Para o terceiro trimestre, porém, a previsão é de um resultado melhor e ainda de retomada do acesso a dinheiro público via Banco Nacional de Desenvolvimento Econômico e Social (BNDES). A Petrobras espera contratar mais R$ 2 bilhões com o banco até dezembro, dos quais cerca de R$ 1 bilhão serão na linha Finame, para máquinas e equipamentos.

Desde 2015, o BNDES estava impedido de dar novos empréstimos para a Petrobras, por causa do excesso de exposição à estatal - acima, até mesmo, do permitido pelo Banco Central (BC).

No segundo trimestre, o balanço financeiro da Petrobras ficou marcado por fatores pontuais que não devem se repetir nos próximos meses, destacou Monteiro.

O ganho de R$ 6,7 bilhões relativo à venda da operadora de gasodutos Nova Transportadora do Sudeste (NTS) engordou a receita. Já as despesas com os programas de regularização das dívidas tributárias - com destaque para Imposto de Renda e Contribuição Social sobre o Lucro Líquido (CSLL) - somaram R$ 6,234 bilhões.

Ao comentar o resultado, o presidente da companhia, Pedro Parente, demonstrou, no entanto, estar satisfeito com o desempenho da estatal.

"Tivemos um resultado no segundo trimestre bastante expressivo. Nosso lucro operacional aumentou 5% e por efeitos extraordinários tivemos um lucro líquido bastante menor que o do primeiro trimestre, mas ainda assim pela segunda vez consecutiva temos resultado positivo, fluxo de caixa livre positivo, endividamento líquida abaixo de US$ 90 bilhões", afirmou.

"A conclusão é que o resultado decepcionou, veio abaixo do esperado.
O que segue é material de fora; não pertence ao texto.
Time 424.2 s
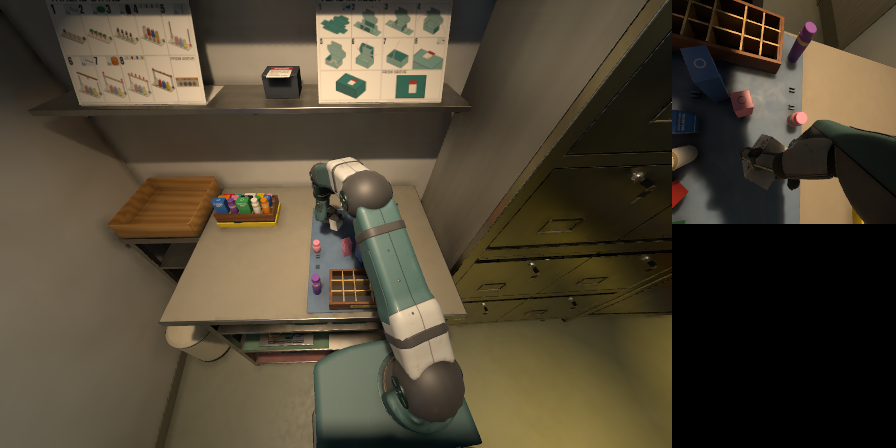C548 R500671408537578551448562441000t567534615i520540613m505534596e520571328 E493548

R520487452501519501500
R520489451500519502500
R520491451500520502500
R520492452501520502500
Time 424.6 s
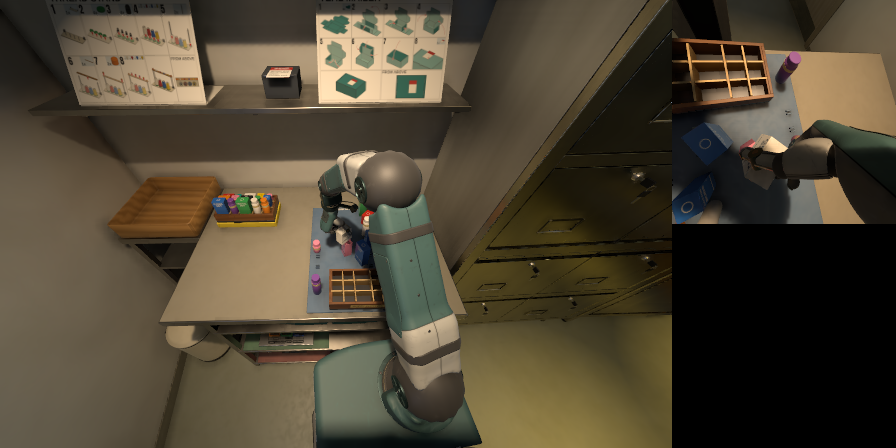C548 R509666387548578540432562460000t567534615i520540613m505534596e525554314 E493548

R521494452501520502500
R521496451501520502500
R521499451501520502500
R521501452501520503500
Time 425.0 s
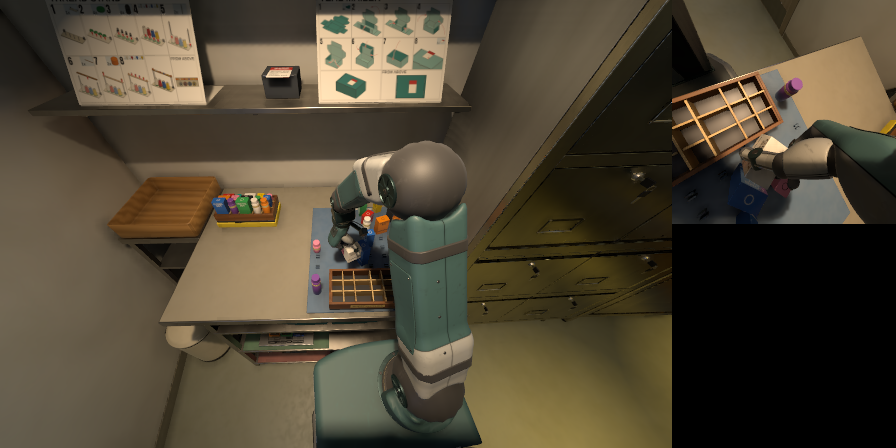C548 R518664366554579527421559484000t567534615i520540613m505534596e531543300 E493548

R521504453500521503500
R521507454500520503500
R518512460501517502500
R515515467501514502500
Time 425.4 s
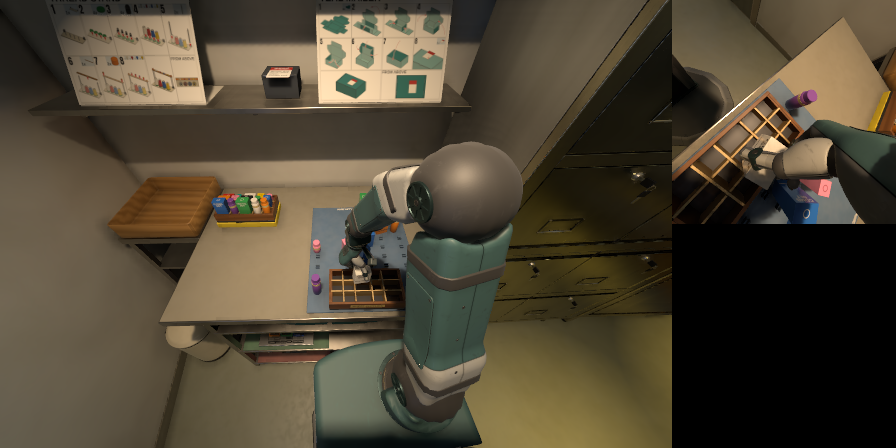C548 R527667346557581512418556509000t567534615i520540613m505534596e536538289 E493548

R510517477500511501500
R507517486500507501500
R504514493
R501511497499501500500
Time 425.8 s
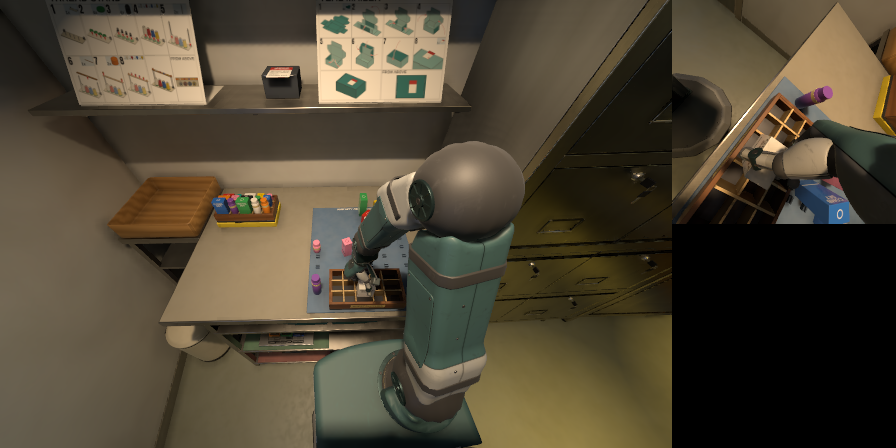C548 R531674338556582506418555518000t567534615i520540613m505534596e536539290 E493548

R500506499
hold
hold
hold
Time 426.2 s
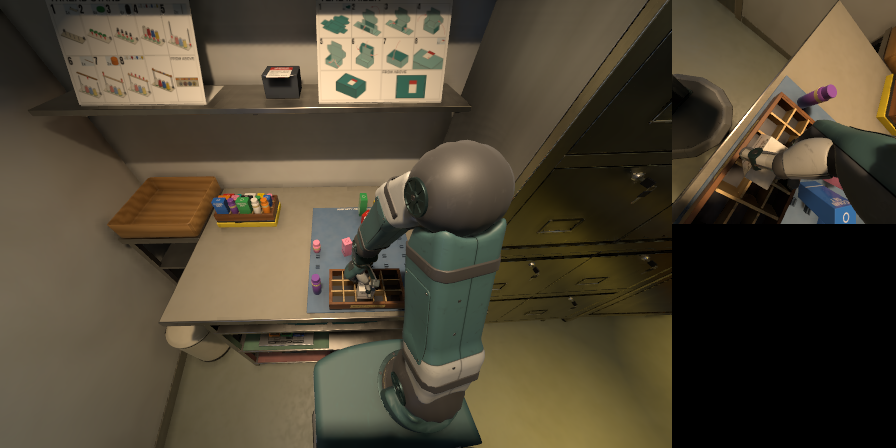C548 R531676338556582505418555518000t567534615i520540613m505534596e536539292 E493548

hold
Isso porque houve vendas menores e os custos subiram, enquanto o preço de derivados caiu", analista Flávio Conde, da consultoria WhatsCall Research.

Combustíveis
 As vendas de combustíveis pela Petrobras no mercado brasileiro atingiram 1,933 milhão de barris por dia no segundo trimestre deste ano, com recuo de 1% em relação aos 1,951 milhão de barris diários negociados nos três meses imediatamente anteriores.
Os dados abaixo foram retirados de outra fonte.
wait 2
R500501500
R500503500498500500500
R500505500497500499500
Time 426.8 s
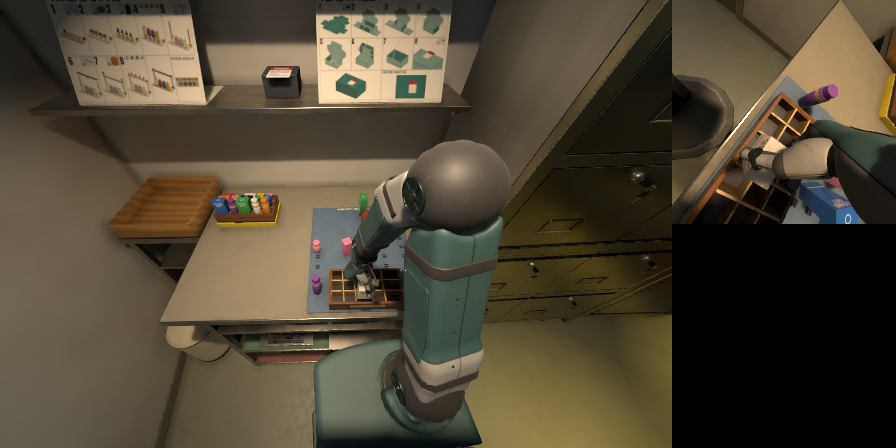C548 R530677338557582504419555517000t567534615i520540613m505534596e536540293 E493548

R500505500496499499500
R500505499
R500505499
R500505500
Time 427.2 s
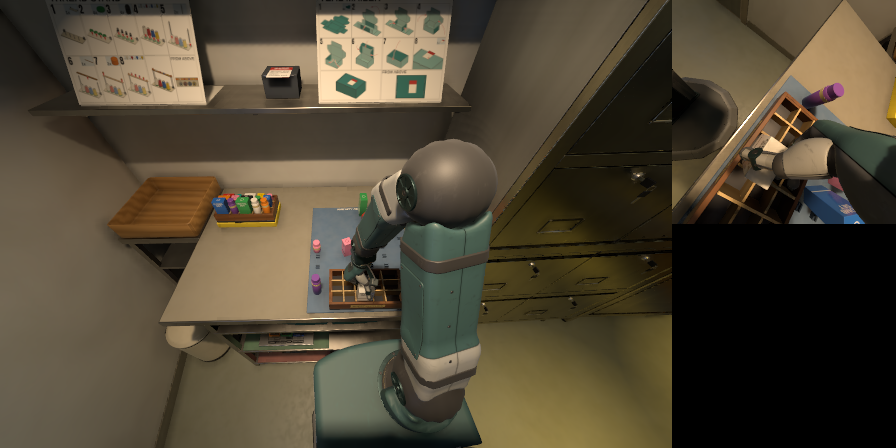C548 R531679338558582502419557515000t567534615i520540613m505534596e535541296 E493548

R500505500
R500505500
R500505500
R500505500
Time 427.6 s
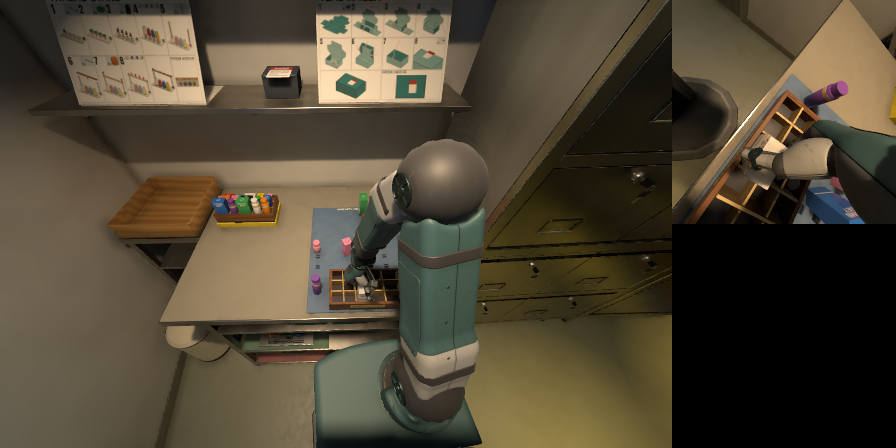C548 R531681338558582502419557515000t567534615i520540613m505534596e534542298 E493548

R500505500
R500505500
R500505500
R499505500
Na comparação com os 2,109 milhões de barris diários do mesmo período do ano passado, houve queda 8%.

A comercialização de diesel, principal mercado para estatal em termos de volume, somou 721 mil barris diários, com aumento de 3% ante o primeiro trimestre de 2017 e recuo de 11,1% em relação a igual intervalo de 2016.

Já as vendas de gasolina alcançaram 533 mil barris diários, baixa de 1% ante o trimestre imediatamente anterior e de 1,5% em relação ao mesmo intervalo de 2016.